(x) airplane

668 55 15
                                    

Lagi-lagi Kazuma dipaksa menunggu tiga jam karena cuaca buruk yang menyebabkan penerbangannya pulang kembali ke Jepang ditunda. Kantuk dan suntuk menjadi satu. Ia pribadi tidak benci maupun suka dengan tempat ini. Menurutnya, ada banyak rasa yang tertinggal di bandara; ucapan selamat tinggal dan selamat datang. Ada yang dipertemukan, ada juga yang ditinggalkan. Saat-saat pertama bertemu atau saat-saat terakhir melihat wajah orang-orang yang disayang. Ada janji yang bisa ditepati jika waktu mengizinkan, ada juga yang terpaksa harus teringkari.

Kazuma mengedarkan pandangannya ke seluruh area ruang tunggu untuk mengusir jenuh yang menggunung. Ada seorang pemuda dengan pirang ditutupi topi ala-ala newsboy, mulutnya penuh croissant sedangkan ia sibuk mengetik di laptopnya. Kazuma memicingkan mata—memastikan apakah sosok itu sama dengan siapa yang ada di benaknya.

Tiga jam berlalu sangat lambat. Penerbangannya sudah bisa dilakukan. Langkah gontai Kazuma yang amat kentara menarik perhatian pemuda di belakangnya. Sama seperti Kazuma, ia juga merasa tidak asing dengan sosok berambut gelap di hadapannya.

16A adalah kursi yang didapatkan Kazuma. Pesan secara acak, lebih tepatnya. Ia menghela napas saat menyandarkan punggungnya di kursi empuk pesawat, ia tidak sabar buru-buru tidur setelah pesawat lepas landas.

"Ternyata betulan kau."

Kazuma mendongak untuk melihat siapa yang bercakap.
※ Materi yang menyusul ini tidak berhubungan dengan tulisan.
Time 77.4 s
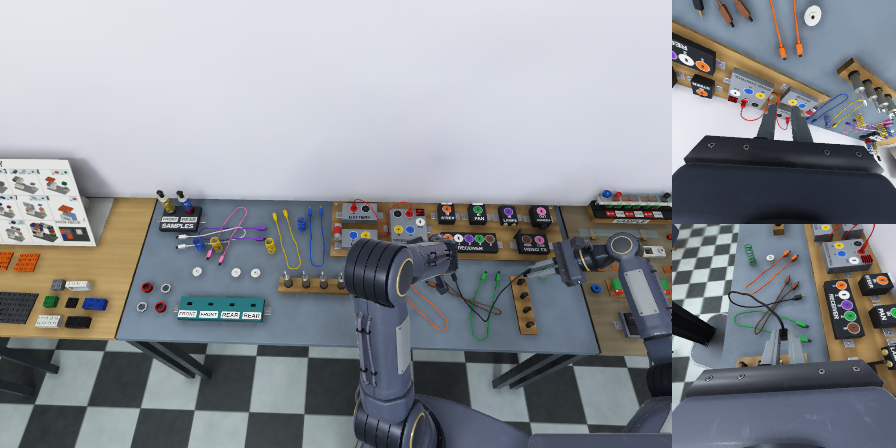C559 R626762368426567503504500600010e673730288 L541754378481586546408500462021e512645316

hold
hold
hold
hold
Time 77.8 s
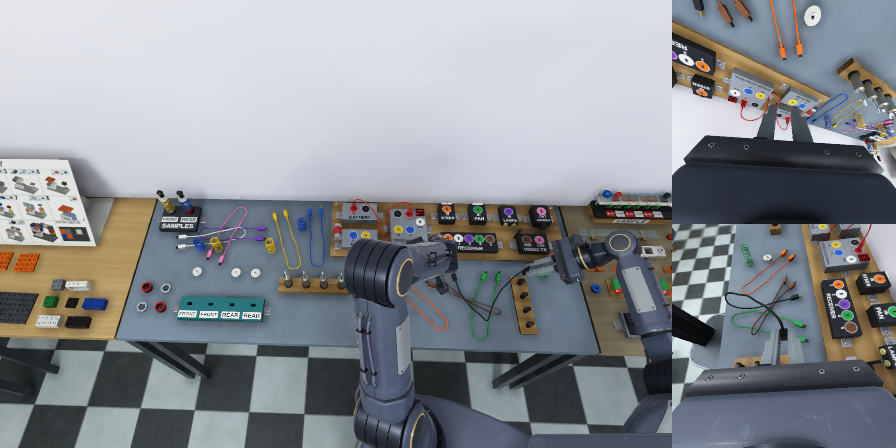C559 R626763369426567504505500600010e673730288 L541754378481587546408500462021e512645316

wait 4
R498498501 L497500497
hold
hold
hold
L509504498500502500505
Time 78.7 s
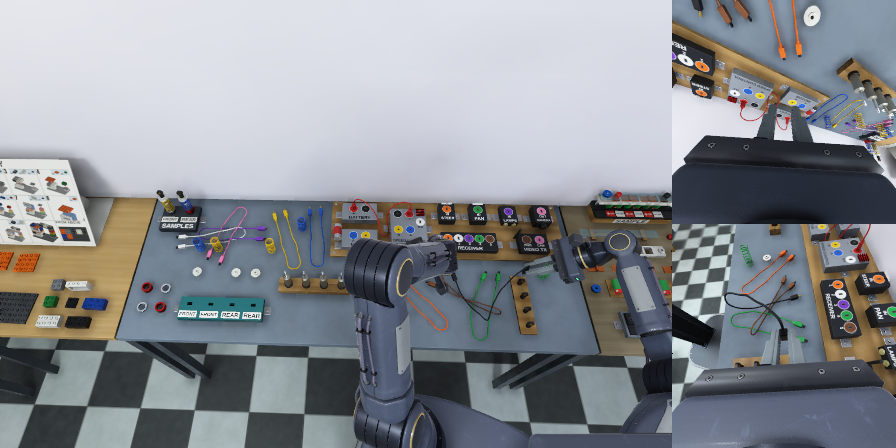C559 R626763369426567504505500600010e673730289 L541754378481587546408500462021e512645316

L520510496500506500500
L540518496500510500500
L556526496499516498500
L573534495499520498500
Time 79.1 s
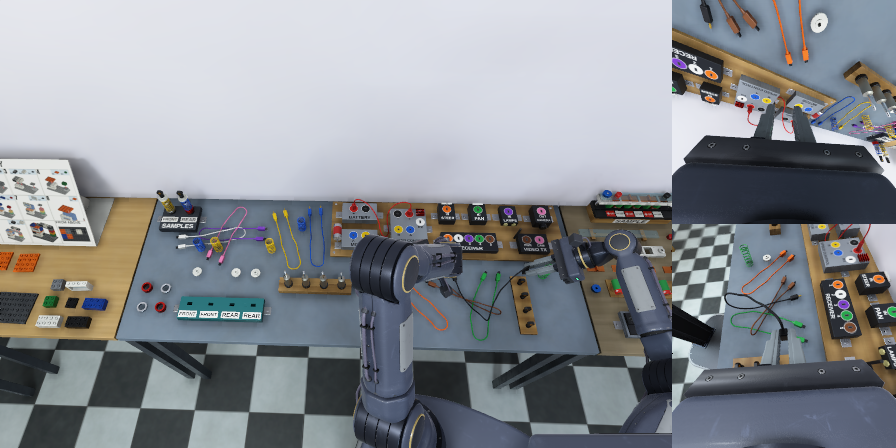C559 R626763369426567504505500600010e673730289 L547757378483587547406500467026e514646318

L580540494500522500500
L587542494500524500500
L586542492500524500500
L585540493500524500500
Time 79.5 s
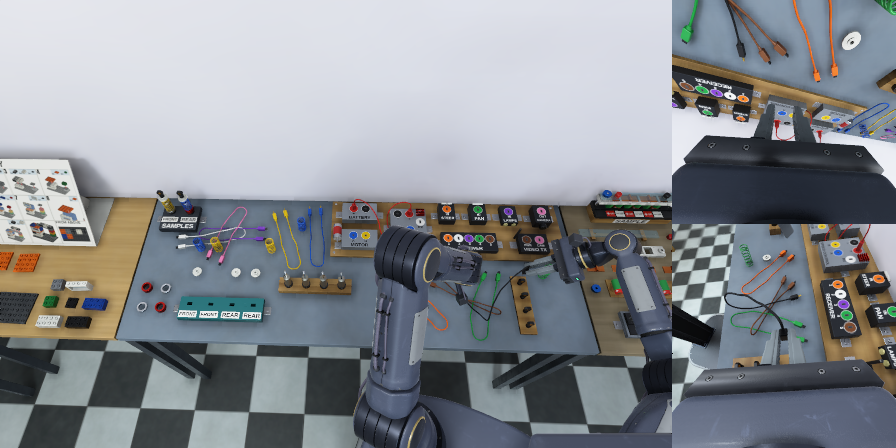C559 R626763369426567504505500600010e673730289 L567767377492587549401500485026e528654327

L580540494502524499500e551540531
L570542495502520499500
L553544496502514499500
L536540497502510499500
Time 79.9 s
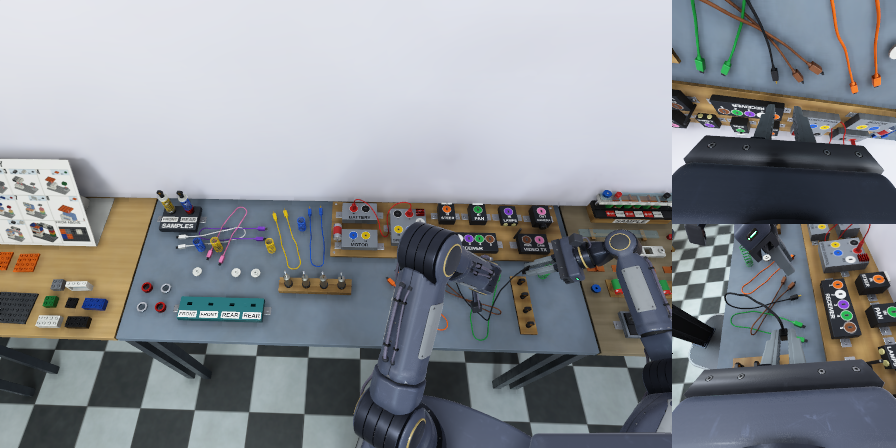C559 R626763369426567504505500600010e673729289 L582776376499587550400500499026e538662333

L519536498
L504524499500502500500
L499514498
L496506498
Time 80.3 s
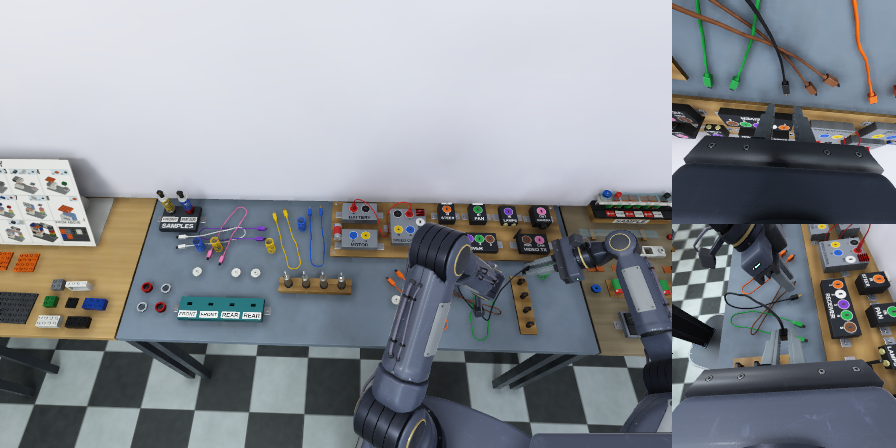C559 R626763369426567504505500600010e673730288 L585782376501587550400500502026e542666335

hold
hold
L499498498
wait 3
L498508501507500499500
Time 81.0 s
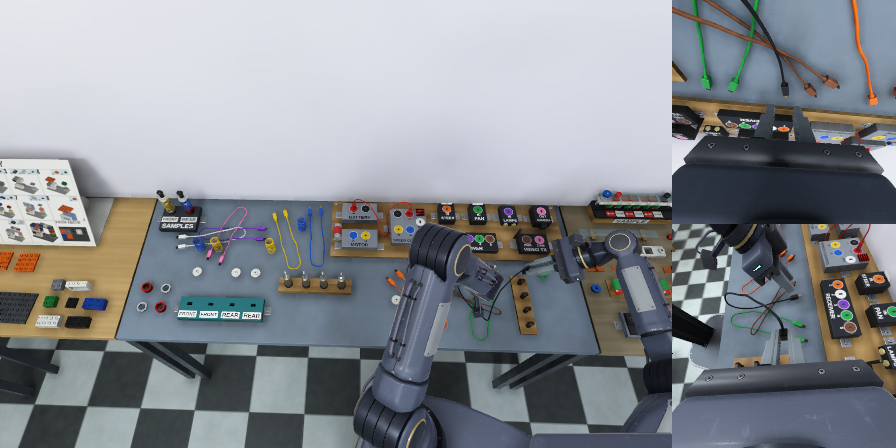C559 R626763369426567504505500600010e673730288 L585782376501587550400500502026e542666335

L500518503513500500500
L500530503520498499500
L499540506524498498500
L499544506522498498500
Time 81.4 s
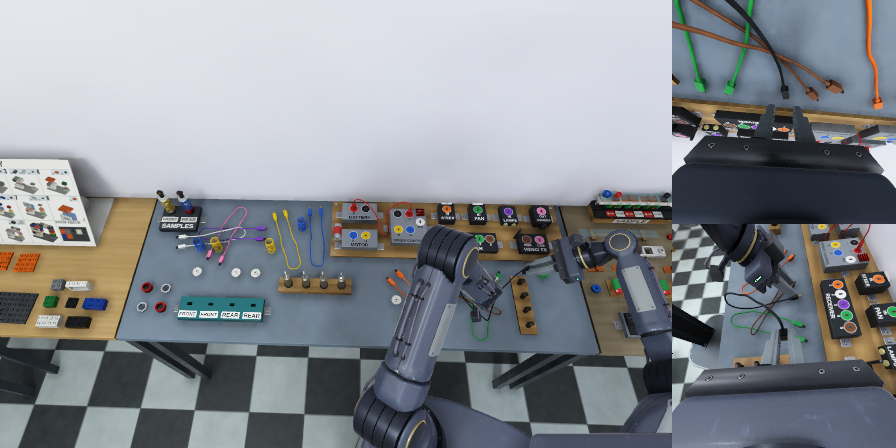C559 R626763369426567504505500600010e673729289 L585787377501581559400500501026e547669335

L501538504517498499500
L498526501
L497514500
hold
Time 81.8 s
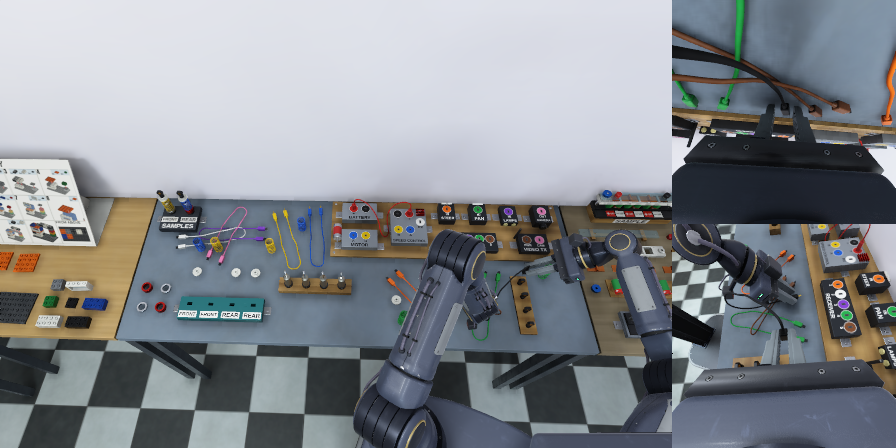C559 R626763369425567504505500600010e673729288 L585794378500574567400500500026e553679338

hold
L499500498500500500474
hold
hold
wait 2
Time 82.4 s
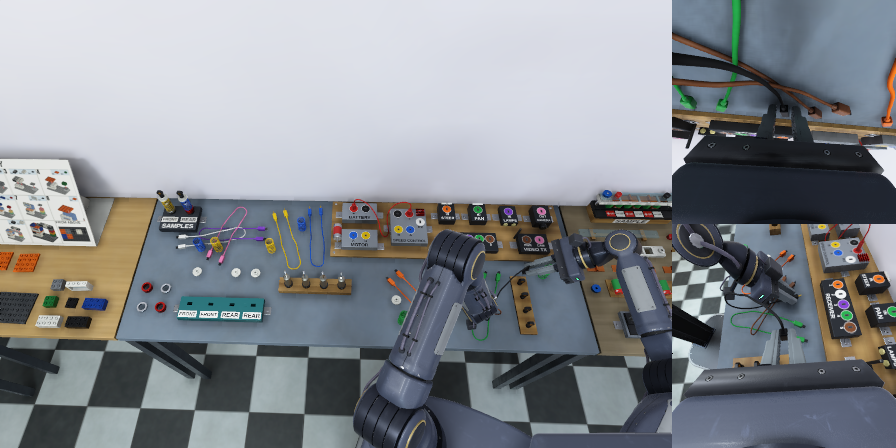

Kemudian ia tersenyum kecil seraya membantu Hokuto menaikkan barangnya ke atas loker kabin. "Ternyata betulan kau," balasnya.

"Terima kasih." Hokuto menempati kursi 16B yang berada di sisi jendela. "Modelling?"

Kazuma mengangguk. "Pemotretan lebih tepatnya."

"Oh, brand apa?" tanya Hokuto sambil melepas topi ala newsboy-nya memamerkan pirangnya.

"Dior." Kazuma terperangah dengan gaya rambut Hokuto yang baru ia lihat. "Kau sendiri? Liputan apa?"

"Acara Louis Vuitton, sekalian bertemu Takanori-san." Percakapan seputar pekerjaan masing-masing diinterupsi pengumuman keberangkatan pesawat. "Kabarmu?"

"Baik," jawab Kazuma lantas tersenyum lagi. "Kau juga baik?" Ia berbalas tanya. Hokuto mengangguk dua kali sebagai jawaban pasti. "Kelihatan kok."

"Begitu?"

"Pipimu semakin berisi." Kazuma setengah bercanda setengah serius.

Hokuto terkekeh mendengar penuturan Kazuma. "Tapi kau tetap saja," cakapnya. Diberi tatapan bingung oleh Kazuma, Hokuto melanjutkan, "Masih suka bikin sebal."

Mereka banyak bertukar cerita selama enam tahun belakangan. Cerita tentang karir modelling Kazuma yang semakin hari semakin menanjak atau Hokuto yang baru saja berpindah ke redaksi majalah fashion. Beberapanya diselipkan cerita lama penuh tawa semasa SMA dan cerita penuh masalah ketika mereka berdua menitih karir masing-masing di agensi yang sama. Kazuma sebagai model dengan Hokuto fotografernya.

Setelah 45 menit mengudara, seorang pramugari menghampiri mereka. "Selamat siang, apa Anda ingin memesan sesuatu?" Buku menu diberikan dengan sopan.

"Jus tomat," jawab Kazuma mantap.

"Whiskey Jack Daniels." Hokuto tanpa ragu menjawabnya.

Sesaat setelah pramugari itu berlalu, Kazuma membuka topik obrolan baru. "Kenapa kau pesankan aku alkohol siang-siang?"

"Waktu kita terbang ke Fukuoka kau bilang Jack Daniels enak, sekarang masih minum 'kan? Kalau tidak aku salah pesan dong." Hokuto memiringkan tubuhnya sehingga bisa menghadap Kazuma dengan lebih leluasa.

"Apa enaknya jus tomat?"

Hokuto meregangkan tubuhnya sambil menguap. "Yah, sebenarnya 'kan tidak ada makanan atau minuman yang enak di pesawat."